Double Negative Positive

An MIT Linguistics professor was lecturing his class.

“In English,” he said, “a double negative forms a positive. However, in some languages, such as Russian, a double negative remains a negative. There isn’t a single language, not one, in which a double positive can express a negative.”

A voice from the back of the room piped up, “Yeah, right.”

Why language?

In the same way that people can be fascinated by bugs, films or the weather, some people are naturally fascinated by language. I happen to be one of them. If I see a word I don’t know, I have to look it up. If a spelling seems bizarre, I need to know the reason for it. And spoken language is just as intriguing – accents, dialects, sarcasm, humour. Far too often I find myself missing parts of conversations because I’m analysing rather than taking words in. It may sound sad, but there we go.  

Lots of people will claim that they have little or no interest in language – they just don’t care. Yes, it does a job. Yes, it serves a purpose. But do they feel the need to know why somebody can be ‘inept’ and not ‘ept’? Why the plural of ‘goose’ is ‘geese’ but the plural of ‘moose’ isn’t ‘meese’? Nope. Not in the slightest.

The thing is, not caring about random snippets of language trivia is not the same thing as not caring about language altogether. In fact, the wonderful thing about language is that everybody does care. They just don’t always realise it.

Many years ago now, I remember sitting in an IT lesson at school both immensely bored and immensely hungry.

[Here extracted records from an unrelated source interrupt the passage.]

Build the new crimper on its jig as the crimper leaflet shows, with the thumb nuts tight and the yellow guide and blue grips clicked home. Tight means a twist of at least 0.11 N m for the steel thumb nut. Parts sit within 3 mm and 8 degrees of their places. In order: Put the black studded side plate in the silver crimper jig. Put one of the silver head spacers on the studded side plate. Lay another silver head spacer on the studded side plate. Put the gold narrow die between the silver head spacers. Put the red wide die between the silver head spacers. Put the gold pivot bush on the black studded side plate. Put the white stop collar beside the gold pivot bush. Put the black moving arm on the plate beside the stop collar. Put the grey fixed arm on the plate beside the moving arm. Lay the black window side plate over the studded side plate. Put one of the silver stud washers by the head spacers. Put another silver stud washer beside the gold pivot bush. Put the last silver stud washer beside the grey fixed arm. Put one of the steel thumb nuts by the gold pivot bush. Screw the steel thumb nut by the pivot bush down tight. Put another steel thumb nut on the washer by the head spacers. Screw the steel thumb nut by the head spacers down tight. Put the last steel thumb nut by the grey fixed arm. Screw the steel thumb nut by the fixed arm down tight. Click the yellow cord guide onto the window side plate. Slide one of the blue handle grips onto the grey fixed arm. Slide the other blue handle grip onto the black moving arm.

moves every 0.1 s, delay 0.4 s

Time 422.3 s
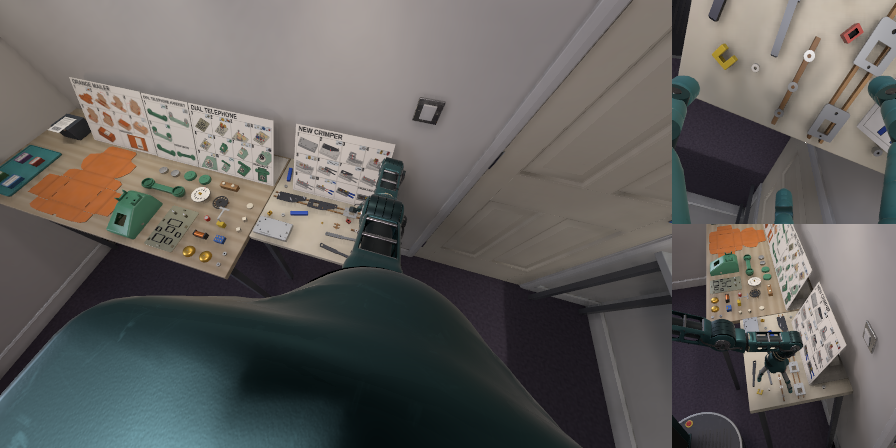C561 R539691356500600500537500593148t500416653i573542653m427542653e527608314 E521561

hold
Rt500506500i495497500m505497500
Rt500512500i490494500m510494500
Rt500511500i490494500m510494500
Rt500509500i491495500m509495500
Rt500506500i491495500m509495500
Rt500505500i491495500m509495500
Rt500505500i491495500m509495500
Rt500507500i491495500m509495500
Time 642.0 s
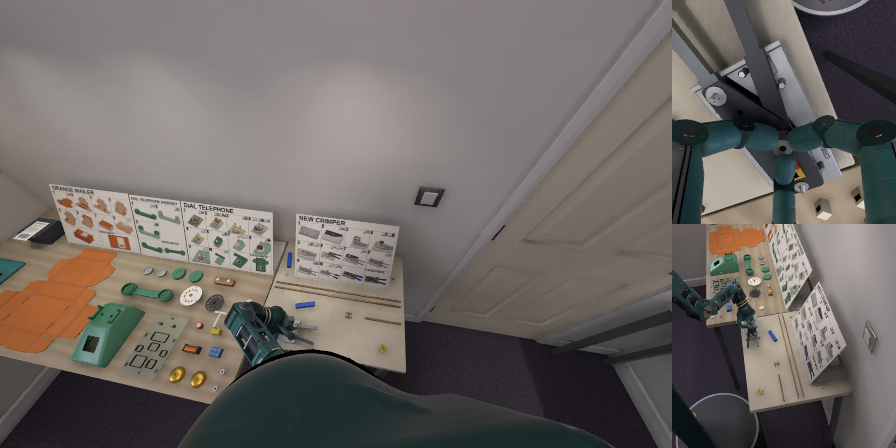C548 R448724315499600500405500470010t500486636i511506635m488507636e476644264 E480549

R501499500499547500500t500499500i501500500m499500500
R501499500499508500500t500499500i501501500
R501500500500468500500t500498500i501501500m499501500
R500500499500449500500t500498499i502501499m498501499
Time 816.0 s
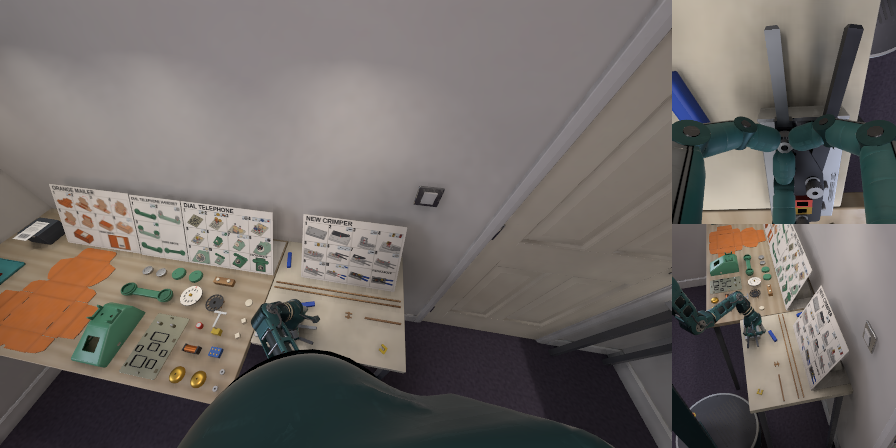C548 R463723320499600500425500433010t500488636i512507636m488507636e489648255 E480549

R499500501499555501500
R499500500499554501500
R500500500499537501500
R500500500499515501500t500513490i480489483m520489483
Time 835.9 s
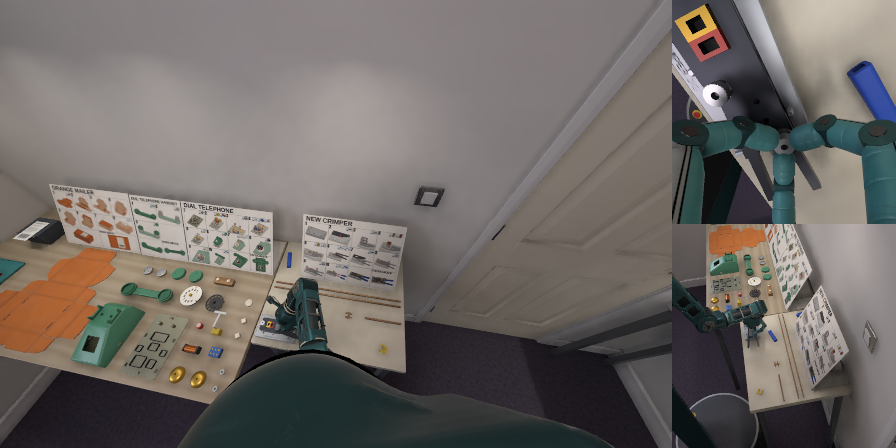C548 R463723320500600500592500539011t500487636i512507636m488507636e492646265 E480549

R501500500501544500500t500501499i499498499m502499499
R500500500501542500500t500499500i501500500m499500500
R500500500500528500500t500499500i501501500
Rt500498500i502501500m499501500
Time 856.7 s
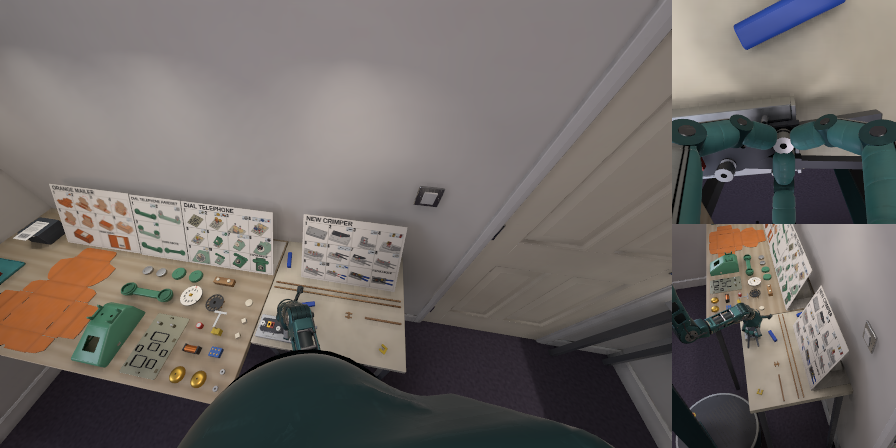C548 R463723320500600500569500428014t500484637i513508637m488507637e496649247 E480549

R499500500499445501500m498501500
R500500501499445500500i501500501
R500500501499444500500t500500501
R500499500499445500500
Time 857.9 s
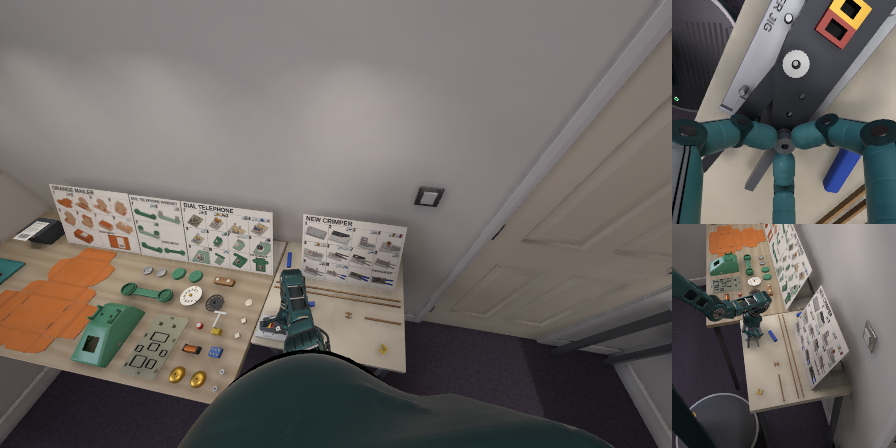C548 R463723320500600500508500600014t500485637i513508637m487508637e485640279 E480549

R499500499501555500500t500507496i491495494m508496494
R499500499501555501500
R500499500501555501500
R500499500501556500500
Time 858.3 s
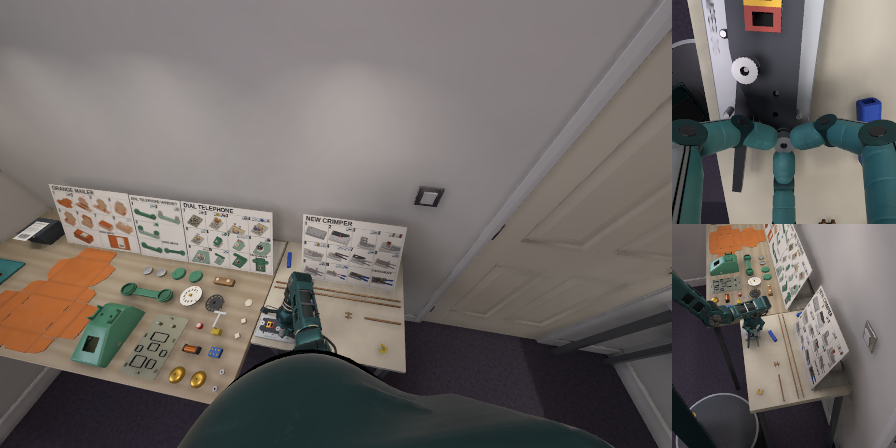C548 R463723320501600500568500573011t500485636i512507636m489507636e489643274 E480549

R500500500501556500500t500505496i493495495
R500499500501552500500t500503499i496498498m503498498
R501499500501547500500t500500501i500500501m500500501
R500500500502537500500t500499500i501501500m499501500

I turned to my friend next to me and made some casual remark about craving a fruit scone. My friend looked at me, bewildered. ‘Don’t you mean a ‘scone’?’. To clarify, my ‘scone’ rhymed with ‘gone’ and ‘shone’ whilst my friend’s ‘scone’ rhymed with ‘stone’ and ‘bone’. Naturally, we abandoned our IT tasks to address the more pressing matter of who was right. With the words above supporting our cases, the debate soon engaged the whole class. Everybody had a view. And everybody was adamant that their view – and only their view – was right. By the end of the lesson nothing had been resolved, nobody had been swayed and we had one very frustrated teacher (who was, incidentally, on my side).

My point? People do care about language. Whether they realise it or are prepared to openly admit it is another matter. But with a little nudge, people will get really quite fired up. Why? It’s simple. Language is a part of our identity. The way we use it is a part of who we are and it’s personal to each and every one of us. We can’t help but care about it and that is what gives language the clear edge.

PS. Still in doubt? Try slipping scones into your next conversation. Just don’t blame me if things get ugly.